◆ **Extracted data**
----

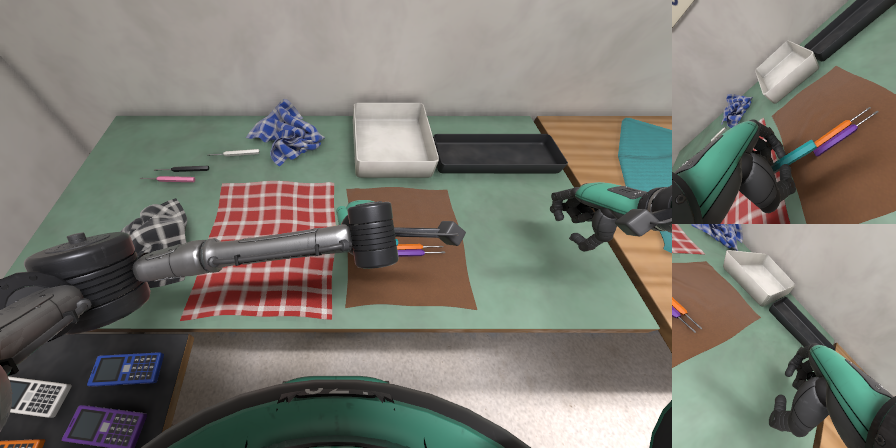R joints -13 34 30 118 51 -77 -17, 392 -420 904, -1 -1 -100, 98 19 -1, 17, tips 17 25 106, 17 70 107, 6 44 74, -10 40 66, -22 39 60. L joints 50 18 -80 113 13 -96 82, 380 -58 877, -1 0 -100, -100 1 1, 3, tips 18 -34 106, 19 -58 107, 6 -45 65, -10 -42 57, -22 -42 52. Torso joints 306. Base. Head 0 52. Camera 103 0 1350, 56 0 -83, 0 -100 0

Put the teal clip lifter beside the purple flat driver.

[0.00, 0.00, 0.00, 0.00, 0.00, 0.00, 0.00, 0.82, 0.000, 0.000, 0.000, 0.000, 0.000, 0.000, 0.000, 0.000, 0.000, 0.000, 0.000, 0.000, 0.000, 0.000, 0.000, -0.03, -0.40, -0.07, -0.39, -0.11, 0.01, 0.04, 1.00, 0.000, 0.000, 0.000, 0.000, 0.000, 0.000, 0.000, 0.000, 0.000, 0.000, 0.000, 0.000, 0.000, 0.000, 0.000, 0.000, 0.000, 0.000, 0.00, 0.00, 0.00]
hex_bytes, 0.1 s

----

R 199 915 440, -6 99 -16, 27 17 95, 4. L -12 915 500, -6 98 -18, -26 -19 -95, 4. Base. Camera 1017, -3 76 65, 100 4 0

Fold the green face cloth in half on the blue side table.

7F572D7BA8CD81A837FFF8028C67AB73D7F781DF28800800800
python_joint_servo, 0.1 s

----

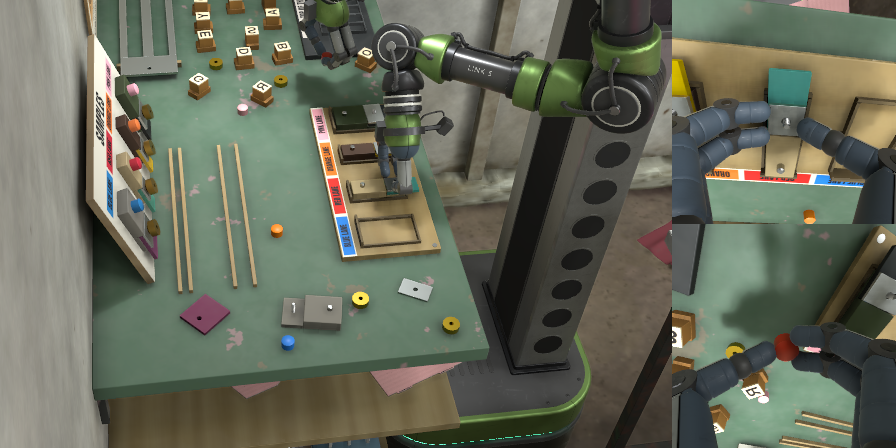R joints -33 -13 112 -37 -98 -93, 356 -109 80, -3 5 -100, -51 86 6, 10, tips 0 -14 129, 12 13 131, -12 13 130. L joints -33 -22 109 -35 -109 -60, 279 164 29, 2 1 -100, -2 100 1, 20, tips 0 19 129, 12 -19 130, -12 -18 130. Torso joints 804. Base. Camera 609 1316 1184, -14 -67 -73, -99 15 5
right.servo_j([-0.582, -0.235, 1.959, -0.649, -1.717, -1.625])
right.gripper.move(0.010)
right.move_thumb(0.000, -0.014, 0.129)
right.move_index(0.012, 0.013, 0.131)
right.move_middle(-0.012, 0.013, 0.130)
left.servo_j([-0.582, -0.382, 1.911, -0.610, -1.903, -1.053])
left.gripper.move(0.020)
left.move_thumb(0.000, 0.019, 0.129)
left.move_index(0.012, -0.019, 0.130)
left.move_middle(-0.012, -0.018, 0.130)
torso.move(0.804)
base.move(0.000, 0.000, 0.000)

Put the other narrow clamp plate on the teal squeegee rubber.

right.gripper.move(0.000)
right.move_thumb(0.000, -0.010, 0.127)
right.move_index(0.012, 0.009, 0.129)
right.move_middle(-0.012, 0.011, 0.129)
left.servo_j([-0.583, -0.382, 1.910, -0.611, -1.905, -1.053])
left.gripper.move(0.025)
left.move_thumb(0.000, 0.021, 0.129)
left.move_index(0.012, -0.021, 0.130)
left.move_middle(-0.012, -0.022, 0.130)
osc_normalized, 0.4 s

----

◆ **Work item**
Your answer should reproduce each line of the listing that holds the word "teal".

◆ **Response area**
Put the teal clip lifter beside the purple flat driver.
Put the other narrow clamp plate on the teal squeegee rubber.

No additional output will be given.